I don't have a true cycle to break, but I want to avoid working so much that I miss my children's milestones. I say this after a grueling day of travel---but I'm back home after a day of flying---1,500 miles round trip. My dad impressed upon me the regret he feels for being gone so often during my childhood. He traveled so often. "Cats in the Cradle" is his story. He was a great provider for our family, but he traveled to the ends of the Earth to bring home the bacon. His efforts allowed me to live in a comfortable world with lots of opportunity, but Dad's travel left me vulnerable.
A twisted person sensed this and did what he could to take advantage of me. He complimented me. He made me feel more special than the others. Oh i was special...
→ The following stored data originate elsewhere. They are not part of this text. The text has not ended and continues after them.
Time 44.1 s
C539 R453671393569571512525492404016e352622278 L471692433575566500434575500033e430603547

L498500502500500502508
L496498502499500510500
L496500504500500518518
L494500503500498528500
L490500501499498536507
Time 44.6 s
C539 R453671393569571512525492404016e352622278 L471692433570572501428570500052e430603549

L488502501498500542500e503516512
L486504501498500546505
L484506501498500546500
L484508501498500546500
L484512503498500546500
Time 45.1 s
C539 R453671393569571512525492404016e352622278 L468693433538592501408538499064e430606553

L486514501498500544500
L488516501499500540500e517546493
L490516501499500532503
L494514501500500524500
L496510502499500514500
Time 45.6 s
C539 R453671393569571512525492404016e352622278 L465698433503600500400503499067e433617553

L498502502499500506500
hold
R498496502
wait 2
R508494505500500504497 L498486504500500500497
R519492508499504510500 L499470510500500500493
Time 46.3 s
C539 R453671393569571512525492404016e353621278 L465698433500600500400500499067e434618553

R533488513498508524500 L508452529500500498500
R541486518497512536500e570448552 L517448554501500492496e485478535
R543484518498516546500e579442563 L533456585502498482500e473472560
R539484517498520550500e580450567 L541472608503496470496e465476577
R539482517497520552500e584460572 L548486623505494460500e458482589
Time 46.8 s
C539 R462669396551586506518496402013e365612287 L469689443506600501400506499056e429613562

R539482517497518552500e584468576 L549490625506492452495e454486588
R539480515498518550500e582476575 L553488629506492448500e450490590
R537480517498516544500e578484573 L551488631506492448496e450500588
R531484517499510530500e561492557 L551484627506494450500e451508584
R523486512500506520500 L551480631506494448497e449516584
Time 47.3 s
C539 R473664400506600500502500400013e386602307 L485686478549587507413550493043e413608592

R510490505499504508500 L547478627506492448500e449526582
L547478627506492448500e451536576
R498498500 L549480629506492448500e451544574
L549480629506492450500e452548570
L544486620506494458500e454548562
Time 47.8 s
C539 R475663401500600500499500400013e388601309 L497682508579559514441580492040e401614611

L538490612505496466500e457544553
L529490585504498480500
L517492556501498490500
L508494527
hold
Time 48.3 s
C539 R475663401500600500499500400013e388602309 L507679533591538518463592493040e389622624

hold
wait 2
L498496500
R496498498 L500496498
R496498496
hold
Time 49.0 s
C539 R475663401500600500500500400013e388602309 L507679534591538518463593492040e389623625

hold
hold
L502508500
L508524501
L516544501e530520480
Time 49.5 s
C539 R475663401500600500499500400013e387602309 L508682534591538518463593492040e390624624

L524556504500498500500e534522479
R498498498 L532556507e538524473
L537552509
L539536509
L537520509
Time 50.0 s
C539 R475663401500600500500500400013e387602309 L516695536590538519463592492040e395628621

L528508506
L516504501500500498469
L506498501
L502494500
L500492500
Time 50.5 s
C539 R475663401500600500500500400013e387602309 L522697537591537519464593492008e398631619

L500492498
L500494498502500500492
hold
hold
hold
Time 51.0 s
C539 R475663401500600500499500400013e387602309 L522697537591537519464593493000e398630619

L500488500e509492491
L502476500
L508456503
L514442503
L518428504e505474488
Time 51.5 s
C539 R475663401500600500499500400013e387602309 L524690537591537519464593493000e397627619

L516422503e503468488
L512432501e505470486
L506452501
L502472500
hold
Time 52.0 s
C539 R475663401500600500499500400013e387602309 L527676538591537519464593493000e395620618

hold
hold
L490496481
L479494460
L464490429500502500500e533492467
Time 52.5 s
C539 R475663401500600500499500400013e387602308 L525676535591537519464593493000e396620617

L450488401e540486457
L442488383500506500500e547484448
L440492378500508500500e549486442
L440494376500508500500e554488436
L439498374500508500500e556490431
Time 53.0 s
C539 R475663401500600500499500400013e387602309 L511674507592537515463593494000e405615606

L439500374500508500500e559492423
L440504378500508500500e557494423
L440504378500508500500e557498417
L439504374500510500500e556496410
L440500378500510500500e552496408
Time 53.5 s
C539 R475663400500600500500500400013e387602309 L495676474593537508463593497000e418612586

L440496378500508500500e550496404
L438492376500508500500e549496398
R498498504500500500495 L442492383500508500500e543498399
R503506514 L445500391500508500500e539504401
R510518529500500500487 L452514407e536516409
I don't blame Dad because I became a CSA victim, but perhaps I would have responded differently if he didn't travel so much. Maybe. Maybe not.
I am breaking the chain by being more present in my childrens' lives. I turn down ephemeral opportunity for more lasting dividends. In the process, I want my kids to see me as a the dad who instills confidence. I want them to have the ability to withstand attempts to take advantage of them. I want them to trust their instincts and not walk, but run when their 6th sense tells them to. That gift is priceless---and one my dad taught me---even if it was after I had kids of my own. He still taught me the lesson. Go dad. It's ok. You did a great job raising your son.
Same here, my father was great and supportive but not enough present (if present at all sometimes) in my life.
I was shocked when I visited my home from college and when I've seen my dad playing with small nephew wrestling on the floor. In some way I was in shock as I never seen him playing with me and my brother like that. He remarried after my mother died and I guess started some sort of "new life" which included playing with this cute nephew from my step mother's side.
The biggest shock that I felt was when we were discussing my and my bro's further education after we were finishing primary school. My father said that would be better for us to finish some apprenticeship, which means shorter high school and no college. I understood his position as he didn't like to work for others and in some administration where he was but at other hand I loved education so much. My parents never have had to do anything related to my school and me and my brother were always among top students. It has been implied that we will at least try to finish some college. I felt like
he never seen me in real light and like I grown in some shadow world unseen.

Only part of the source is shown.